第333章 大結局下許久後,他將手掌又輕輕的貼到了那人微微凸起的肚皮上。

  男人眯了下眼,舌頭從牙齒上抵過。

  嗤笑,掀開被子,又痞又意味深長的語調消失在臥室門口,「好……下面給你吃。」

  顧初莫名其妙的看著他懶散的背影,直覺自己又吃虧了,可絞盡腦汁也沒想出是哪裡不對,最後索性蒙著頭睡覺。

  等秦朝暮再次回到臥室,某人已經昏昏欲睡。

  顧初是被秦朝暮從被子裡挖出來的,暴躁的脾氣又生氣又委屈,衝著男人就吼,「我都睡著了你還挖我起來,我不吃,我不吃。」

  他低低淡淡的道,「餓了就要吃一點,不然夜裡會餓醒。
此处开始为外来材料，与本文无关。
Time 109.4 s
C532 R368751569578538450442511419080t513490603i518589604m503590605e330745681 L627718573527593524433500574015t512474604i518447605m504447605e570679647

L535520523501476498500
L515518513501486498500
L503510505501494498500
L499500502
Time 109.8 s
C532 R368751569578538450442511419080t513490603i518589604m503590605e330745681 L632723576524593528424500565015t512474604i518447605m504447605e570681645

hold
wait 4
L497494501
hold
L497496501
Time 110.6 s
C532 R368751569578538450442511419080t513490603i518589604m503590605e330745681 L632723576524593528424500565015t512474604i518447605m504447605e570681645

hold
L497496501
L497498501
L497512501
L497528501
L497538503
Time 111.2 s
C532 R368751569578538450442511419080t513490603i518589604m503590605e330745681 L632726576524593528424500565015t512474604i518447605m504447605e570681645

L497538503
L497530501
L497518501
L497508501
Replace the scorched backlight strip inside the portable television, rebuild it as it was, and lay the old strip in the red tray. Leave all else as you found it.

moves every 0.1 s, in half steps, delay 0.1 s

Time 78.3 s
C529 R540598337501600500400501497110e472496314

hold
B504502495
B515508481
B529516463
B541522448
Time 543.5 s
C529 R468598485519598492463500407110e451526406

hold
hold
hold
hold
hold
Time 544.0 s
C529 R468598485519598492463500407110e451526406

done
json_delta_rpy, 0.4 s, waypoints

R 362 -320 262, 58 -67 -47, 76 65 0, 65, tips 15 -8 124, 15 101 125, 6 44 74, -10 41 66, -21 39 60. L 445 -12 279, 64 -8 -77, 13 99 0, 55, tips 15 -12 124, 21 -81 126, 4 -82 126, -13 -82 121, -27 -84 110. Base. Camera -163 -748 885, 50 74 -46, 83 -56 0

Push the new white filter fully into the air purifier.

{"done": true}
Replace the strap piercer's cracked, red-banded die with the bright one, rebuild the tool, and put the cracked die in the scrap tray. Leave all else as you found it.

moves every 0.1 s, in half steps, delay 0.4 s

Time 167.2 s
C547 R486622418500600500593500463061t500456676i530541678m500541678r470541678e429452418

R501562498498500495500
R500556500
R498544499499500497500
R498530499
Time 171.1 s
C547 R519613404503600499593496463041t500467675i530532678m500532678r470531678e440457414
」

  「你討厭。」

  「我討厭,我活該,我上趕著怕你餓著給你半夜煮麵條。」男人將雞蛋餵她嘴邊,聲音很低,好似很溫柔,但莫名就透著強烈的不容置喙,「張嘴。」

  「你混蛋。」

  說著,眼淚又往下掉。

  秦朝暮嘆息一聲,將瓷碗放到床頭柜上,再察覺不到眼前的女孩的不對勁兒就枉顧他的商謀上的智商了。
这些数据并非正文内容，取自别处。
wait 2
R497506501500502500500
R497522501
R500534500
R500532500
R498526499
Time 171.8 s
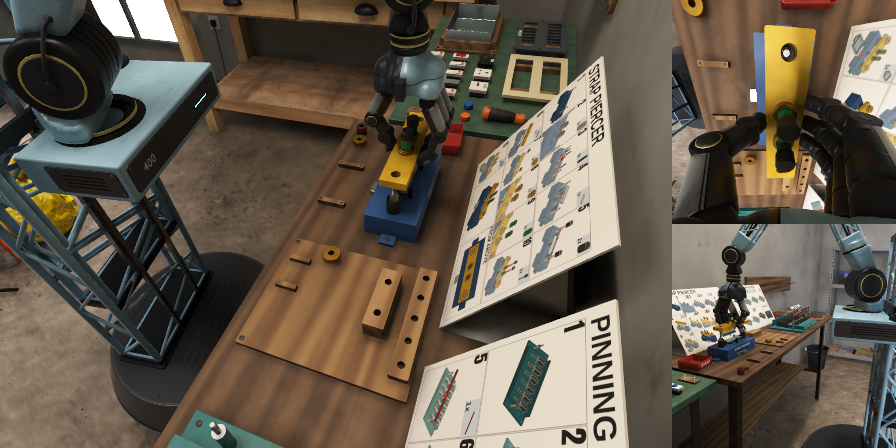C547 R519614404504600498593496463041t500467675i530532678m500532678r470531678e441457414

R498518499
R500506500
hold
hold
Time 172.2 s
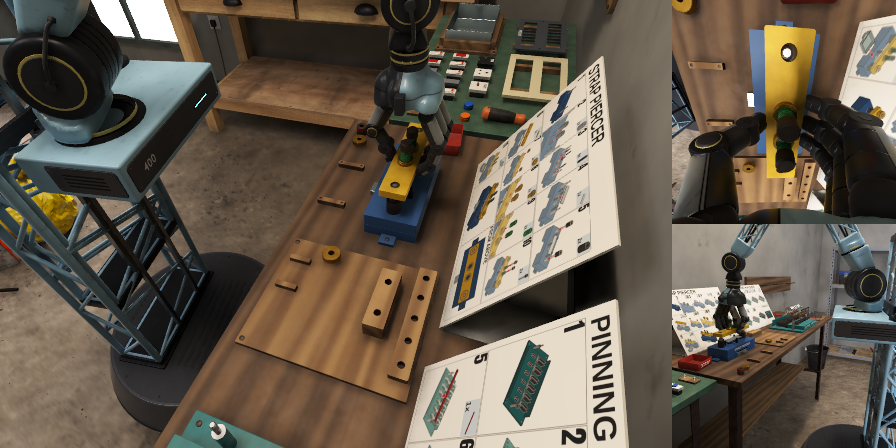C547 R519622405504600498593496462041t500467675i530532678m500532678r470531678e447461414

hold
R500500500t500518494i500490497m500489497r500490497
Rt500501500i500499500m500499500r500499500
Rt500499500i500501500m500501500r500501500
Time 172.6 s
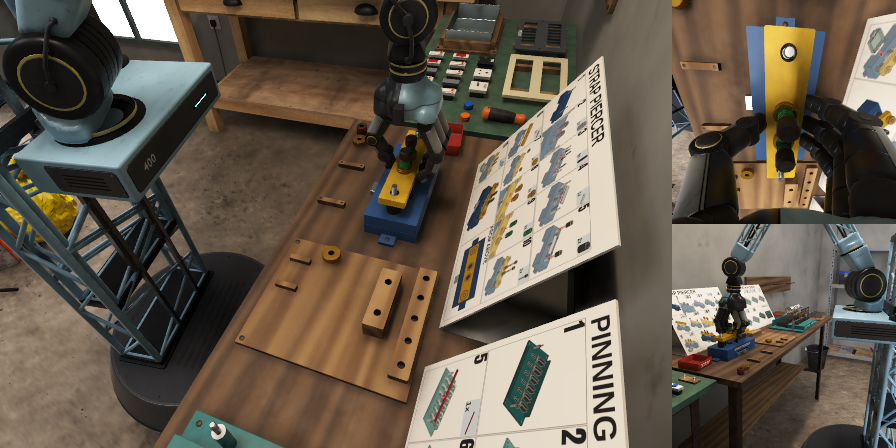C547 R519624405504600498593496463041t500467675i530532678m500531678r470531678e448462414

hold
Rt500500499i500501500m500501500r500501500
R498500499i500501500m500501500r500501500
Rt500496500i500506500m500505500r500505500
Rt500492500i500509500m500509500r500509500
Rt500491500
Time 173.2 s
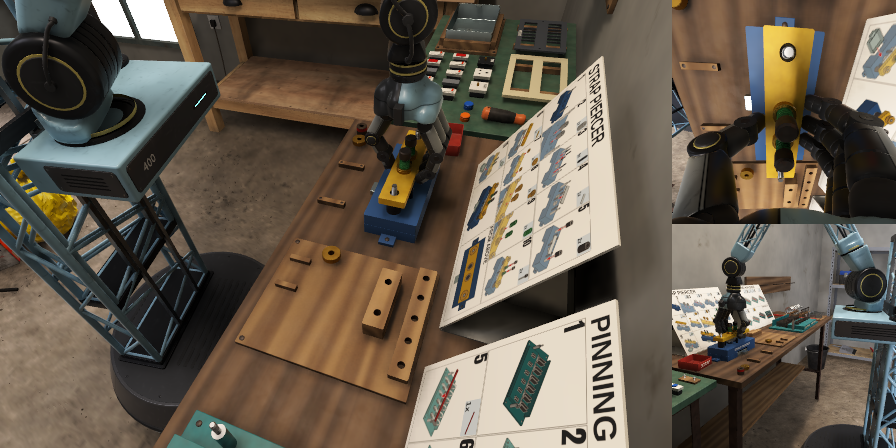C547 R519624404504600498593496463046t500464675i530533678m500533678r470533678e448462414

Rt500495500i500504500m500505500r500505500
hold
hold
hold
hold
  他將人連同被子一起抱到腿上,低低的嗓音從她耳邊傳來,「告訴我怎麼了,嗯?」

  「氣我什麼?」

  他看著她,嗓音更是溫柔和輕緩,視線也落在那雙發紅的眼睛上。

  「氣我又不要我,還把我發配到這個鳥不拉屎的地方來,我都不知道在我被窩裡哭了多少次……」

  「那是你活該。」她帶著哭腔大聲打斷他,又伸出手抹眼淚。

  「好好好,是我活該,是我欠你的。」說罷,他捏著她的下顎,微微抬起,氣息噴薄了下來,像是無奈般的低低嘆了口氣,薄唇落在她的眼睛下方,如羽毛拂過,吻去她的眼淚。

  那種溫柔幾乎無法抵禦。

  顧初恍惚聽著他微不可絕的低聲嘆息,心頭突然一軟,滋生出好幾秒的心悸。

  秦朝暮在吻去她的眼淚後,將薄唇貼上她的耳朵,低低沉沉的道,「顧初,」

  他叫她的名字,喑啞性感,「先吃麵條,吃完麵條給你特殊服務,嗯?」

  特殊服務?

  顧初一下就抬起頭來,男人便順著她的動作吻了下去。

  所以這個衣冠楚楚的男人是怎麼輕描淡寫的……說出這種悶騷的話的。

  ……

  哄著吃了幾口麵條,秦朝暮躺在床上看牆壁上投影的電影,屏幕里的聲音小的幾乎聽不到,周圍一片黑暗,唯有一簇柔和的光束照亮了黑暗中的顆粒分子。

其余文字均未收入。